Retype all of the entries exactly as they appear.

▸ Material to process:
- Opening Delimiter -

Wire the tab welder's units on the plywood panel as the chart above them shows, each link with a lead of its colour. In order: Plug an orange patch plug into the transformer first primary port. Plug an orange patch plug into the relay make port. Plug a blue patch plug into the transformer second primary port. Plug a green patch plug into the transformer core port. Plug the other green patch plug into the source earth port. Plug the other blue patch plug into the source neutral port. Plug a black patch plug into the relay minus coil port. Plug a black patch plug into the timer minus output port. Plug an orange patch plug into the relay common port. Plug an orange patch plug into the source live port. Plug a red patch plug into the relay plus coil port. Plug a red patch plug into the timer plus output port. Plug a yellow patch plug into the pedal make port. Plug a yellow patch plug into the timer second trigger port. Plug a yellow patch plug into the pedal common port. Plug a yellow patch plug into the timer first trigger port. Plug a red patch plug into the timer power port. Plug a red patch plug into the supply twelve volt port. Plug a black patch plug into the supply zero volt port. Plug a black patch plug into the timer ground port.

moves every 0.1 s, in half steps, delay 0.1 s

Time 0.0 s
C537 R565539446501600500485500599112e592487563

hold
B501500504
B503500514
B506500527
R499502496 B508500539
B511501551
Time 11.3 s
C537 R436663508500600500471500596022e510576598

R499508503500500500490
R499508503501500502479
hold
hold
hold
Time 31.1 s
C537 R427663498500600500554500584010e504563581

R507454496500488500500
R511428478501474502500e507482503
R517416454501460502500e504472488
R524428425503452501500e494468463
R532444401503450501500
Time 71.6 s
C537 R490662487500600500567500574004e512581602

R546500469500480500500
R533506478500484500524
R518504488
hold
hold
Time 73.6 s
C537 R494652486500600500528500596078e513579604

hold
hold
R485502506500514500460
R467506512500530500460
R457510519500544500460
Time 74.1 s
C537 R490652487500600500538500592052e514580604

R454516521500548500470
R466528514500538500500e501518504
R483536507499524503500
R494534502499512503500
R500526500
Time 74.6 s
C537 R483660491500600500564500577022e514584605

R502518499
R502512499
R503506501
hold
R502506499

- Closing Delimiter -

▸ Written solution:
Wire the tab welder's units on the plywood panel as the chart above them shows, each link with a lead of its colour. In order: Plug an orange patch plug into the transformer first primary port. Plug an orange patch plug into the relay make port. Plug a blue patch plug into the transformer second primary port. Plug a green patch plug into the transformer core port. Plug the other green patch plug into the source earth port. Plug the other blue patch plug into the source neutral port. Plug a black patch plug into the relay minus coil port. Plug a black patch plug into the timer minus output port. Plug an orange patch plug into the relay common port. Plug an orange patch plug into the source live port. Plug a red patch plug into the relay plus coil port. Plug a red patch plug into the timer plus output port. Plug a yellow patch plug into the pedal make port. Plug a yellow patch plug into the timer second trigger port. Plug a yellow patch plug into the pedal common port. Plug a yellow patch plug into the timer first trigger port. Plug a red patch plug into the timer power port. Plug a red patch plug into the supply twelve volt port. Plug a black patch plug into the supply zero volt port. Plug a black patch plug into the timer ground port.

moves every 0.1 s, in half steps, delay 0.1 s

Time 0.0 s
C537 R565539446501600500485500599112e592487563

hold
B501500504
B503500514
B506500527
R499502496 B508500539
B511501551
Time 11.3 s
C537 R436663508500600500471500596022e510576598

R499508503500500500490
R499508503501500502479
hold
hold
hold
Time 31.1 s
C537 R427663498500600500554500584010e504563581

R507454496500488500500
R511428478501474502500e507482503
R517416454501460502500e504472488
R524428425503452501500e494468463
R532444401503450501500
Time 71.6 s
C537 R490662487500600500567500574004e512581602

R546500469500480500500
R533506478500484500524
R518504488
hold
hold
Time 73.6 s
C537 R494652486500600500528500596078e513579604

hold
hold
R485502506500514500460
R467506512500530500460
R457510519500544500460
Time 74.1 s
C537 R490652487500600500538500592052e514580604

R454516521500548500470
R466528514500538500500e501518504
R483536507499524503500
R494534502499512503500
R500526500
Time 74.6 s
C537 R483660491500600500564500577022e514584605

R502518499
R502512499
R503506501
hold
R502506499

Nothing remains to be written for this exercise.